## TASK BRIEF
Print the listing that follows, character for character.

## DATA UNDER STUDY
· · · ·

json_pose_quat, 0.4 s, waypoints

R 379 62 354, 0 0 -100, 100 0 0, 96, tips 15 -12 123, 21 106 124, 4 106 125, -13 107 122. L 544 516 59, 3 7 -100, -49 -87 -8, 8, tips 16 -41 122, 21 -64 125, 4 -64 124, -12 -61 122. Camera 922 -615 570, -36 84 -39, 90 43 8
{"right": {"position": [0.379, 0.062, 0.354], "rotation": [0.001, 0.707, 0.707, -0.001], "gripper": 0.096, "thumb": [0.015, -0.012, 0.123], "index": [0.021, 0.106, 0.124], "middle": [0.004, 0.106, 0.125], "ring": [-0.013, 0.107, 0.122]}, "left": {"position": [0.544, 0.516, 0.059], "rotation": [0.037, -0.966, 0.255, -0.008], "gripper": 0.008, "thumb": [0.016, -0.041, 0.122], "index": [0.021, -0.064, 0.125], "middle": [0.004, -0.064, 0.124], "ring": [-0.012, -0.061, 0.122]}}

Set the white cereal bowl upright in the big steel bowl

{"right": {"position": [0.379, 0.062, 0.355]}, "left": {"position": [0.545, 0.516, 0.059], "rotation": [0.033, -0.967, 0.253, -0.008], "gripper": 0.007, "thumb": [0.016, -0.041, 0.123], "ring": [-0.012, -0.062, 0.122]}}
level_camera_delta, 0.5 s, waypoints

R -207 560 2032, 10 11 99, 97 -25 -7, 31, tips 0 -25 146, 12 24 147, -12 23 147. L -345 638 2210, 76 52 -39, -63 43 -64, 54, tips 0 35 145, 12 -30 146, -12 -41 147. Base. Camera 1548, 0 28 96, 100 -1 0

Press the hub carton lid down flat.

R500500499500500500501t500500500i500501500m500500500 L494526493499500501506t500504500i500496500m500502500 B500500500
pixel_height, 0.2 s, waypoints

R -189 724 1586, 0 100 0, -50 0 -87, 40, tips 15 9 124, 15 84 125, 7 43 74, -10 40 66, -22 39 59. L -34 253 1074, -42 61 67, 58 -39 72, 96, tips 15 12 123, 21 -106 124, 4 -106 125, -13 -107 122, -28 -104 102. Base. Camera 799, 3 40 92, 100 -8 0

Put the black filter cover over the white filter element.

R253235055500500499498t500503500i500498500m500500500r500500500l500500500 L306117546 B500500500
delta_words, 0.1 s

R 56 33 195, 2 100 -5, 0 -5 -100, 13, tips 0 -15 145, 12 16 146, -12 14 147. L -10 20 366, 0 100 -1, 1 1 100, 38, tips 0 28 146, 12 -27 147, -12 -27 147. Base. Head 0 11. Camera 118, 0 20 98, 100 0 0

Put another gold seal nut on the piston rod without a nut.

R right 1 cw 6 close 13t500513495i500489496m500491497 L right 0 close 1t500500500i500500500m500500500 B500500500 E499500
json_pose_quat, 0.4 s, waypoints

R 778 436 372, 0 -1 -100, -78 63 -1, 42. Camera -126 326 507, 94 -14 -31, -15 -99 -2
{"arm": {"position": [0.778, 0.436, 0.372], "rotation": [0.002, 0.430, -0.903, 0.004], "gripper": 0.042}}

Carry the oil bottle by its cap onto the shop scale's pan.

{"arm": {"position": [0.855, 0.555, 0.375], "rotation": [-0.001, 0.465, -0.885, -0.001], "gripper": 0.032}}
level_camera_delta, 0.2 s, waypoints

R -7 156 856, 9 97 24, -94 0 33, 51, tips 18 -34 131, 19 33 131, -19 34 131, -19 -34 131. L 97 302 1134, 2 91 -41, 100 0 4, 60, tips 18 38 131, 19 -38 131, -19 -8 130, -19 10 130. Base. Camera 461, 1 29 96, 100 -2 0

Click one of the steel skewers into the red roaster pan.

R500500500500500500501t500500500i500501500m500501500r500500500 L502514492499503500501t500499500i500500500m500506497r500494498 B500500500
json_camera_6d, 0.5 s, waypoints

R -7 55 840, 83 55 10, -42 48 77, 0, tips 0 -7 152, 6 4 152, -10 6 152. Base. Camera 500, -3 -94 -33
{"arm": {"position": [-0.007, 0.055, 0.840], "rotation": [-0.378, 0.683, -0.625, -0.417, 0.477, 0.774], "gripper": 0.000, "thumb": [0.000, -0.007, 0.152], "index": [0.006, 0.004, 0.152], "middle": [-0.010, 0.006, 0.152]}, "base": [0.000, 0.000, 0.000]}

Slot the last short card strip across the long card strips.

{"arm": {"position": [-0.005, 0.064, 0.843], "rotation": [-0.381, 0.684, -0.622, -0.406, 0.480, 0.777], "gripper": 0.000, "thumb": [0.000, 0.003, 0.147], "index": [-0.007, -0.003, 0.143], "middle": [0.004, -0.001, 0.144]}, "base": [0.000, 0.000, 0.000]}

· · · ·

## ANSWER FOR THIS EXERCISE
json_pose_quat, 0.4 s, waypoints

R 379 62 354, 0 0 -100, 100 0 0, 96, tips 15 -12 123, 21 106 124, 4 106 125, -13 107 122. L 544 516 59, 3 7 -100, -49 -87 -8, 8, tips 16 -41 122, 21 -64 125, 4 -64 124, -12 -61 122. Camera 922 -615 570, -36 84 -39, 90 43 8
{"right": {"position": [0.379, 0.062, 0.354], "rotation": [0.001, 0.707, 0.707, -0.001], "gripper": 0.096, "thumb": [0.015, -0.012, 0.123], "index": [0.021, 0.106, 0.124], "middle": [0.004, 0.106, 0.125], "ring": [-0.013, 0.107, 0.122]}, "left": {"position": [0.544, 0.516, 0.059], "rotation": [0.037, -0.966, 0.255, -0.008], "gripper": 0.008, "thumb": [0.016, -0.041, 0.122], "index": [0.021, -0.064, 0.125], "middle": [0.004, -0.064, 0.124], "ring": [-0.012, -0.061, 0.122]}}

Set the white cereal bowl upright in the big steel bowl

{"right": {"position": [0.379, 0.062, 0.355]}, "left": {"position": [0.545, 0.516, 0.059], "rotation": [0.033, -0.967, 0.253, -0.008], "gripper": 0.007, "thumb": [0.016, -0.041, 0.123], "ring": [-0.012, -0.062, 0.122]}}
level_camera_delta, 0.5 s, waypoints

R -207 560 2032, 10 11 99, 97 -25 -7, 31, tips 0 -25 146, 12 24 147, -12 23 147. L -345 638 2210, 76 52 -39, -63 43 -64, 54, tips 0 35 145, 12 -30 146, -12 -41 147. Base. Camera 1548, 0 28 96, 100 -1 0

Press the hub carton lid down flat.

R500500499500500500501t500500500i500501500m500500500 L494526493499500501506t500504500i500496500m500502500 B500500500
pixel_height, 0.2 s, waypoints

R -189 724 1586, 0 100 0, -50 0 -87, 40, tips 15 9 124, 15 84 125, 7 43 74, -10 40 66, -22 39 59. L -34 253 1074, -42 61 67, 58 -39 72, 96, tips 15 12 123, 21 -106 124, 4 -106 125, -13 -107 122, -28 -104 102. Base. Camera 799, 3 40 92, 100 -8 0

Put the black filter cover over the white filter element.

R253235055500500499498t500503500i500498500m500500500r500500500l500500500 L306117546 B500500500
delta_words, 0.1 s

R 56 33 195, 2 100 -5, 0 -5 -100, 13, tips 0 -15 145, 12 16 146, -12 14 147. L -10 20 366, 0 100 -1, 1 1 100, 38, tips 0 28 146, 12 -27 147, -12 -27 147. Base. Head 0 11. Camera 118, 0 20 98, 100 0 0

Put another gold seal nut on the piston rod without a nut.

R right 1 cw 6 close 13t500513495i500489496m500491497 L right 0 close 1t500500500i500500500m500500500 B500500500 E499500
json_pose_quat, 0.4 s, waypoints

R 778 436 372, 0 -1 -100, -78 63 -1, 42. Camera -126 326 507, 94 -14 -31, -15 -99 -2
{"arm": {"position": [0.778, 0.436, 0.372], "rotation": [0.002, 0.430, -0.903, 0.004], "gripper": 0.042}}

Carry the oil bottle by its cap onto the shop scale's pan.

{"arm": {"position": [0.855, 0.555, 0.375], "rotation": [-0.001, 0.465, -0.885, -0.001], "gripper": 0.032}}
level_camera_delta, 0.2 s, waypoints

R -7 156 856, 9 97 24, -94 0 33, 51, tips 18 -34 131, 19 33 131, -19 34 131, -19 -34 131. L 97 302 1134, 2 91 -41, 100 0 4, 60, tips 18 38 131, 19 -38 131, -19 -8 130, -19 10 130. Base. Camera 461, 1 29 96, 100 -2 0

Click one of the steel skewers into the red roaster pan.

R500500500500500500501t500500500i500501500m500501500r500500500 L502514492499503500501t500499500i500500500m500506497r500494498 B500500500
json_camera_6d, 0.5 s, waypoints

R -7 55 840, 83 55 10, -42 48 77, 0, tips 0 -7 152, 6 4 152, -10 6 152. Base. Camera 500, -3 -94 -33
{"arm": {"position": [-0.007, 0.055, 0.840], "rotation": [-0.378, 0.683, -0.625, -0.417, 0.477, 0.774], "gripper": 0.000, "thumb": [0.000, -0.007, 0.152], "index": [0.006, 0.004, 0.152], "middle": [-0.010, 0.006, 0.152]}, "base": [0.000, 0.000, 0.000]}

Slot the last short card strip across the long card strips.

{"arm": {"position": [-0.005, 0.064, 0.843], "rotation": [-0.381, 0.684, -0.622, -0.406, 0.480, 0.777], "gripper": 0.000, "thumb": [0.000, 0.003, 0.147], "index": [-0.007, -0.003, 0.143], "middle": [0.004, -0.001, 0.144]}, "base": [0.000, 0.000, 0.000]}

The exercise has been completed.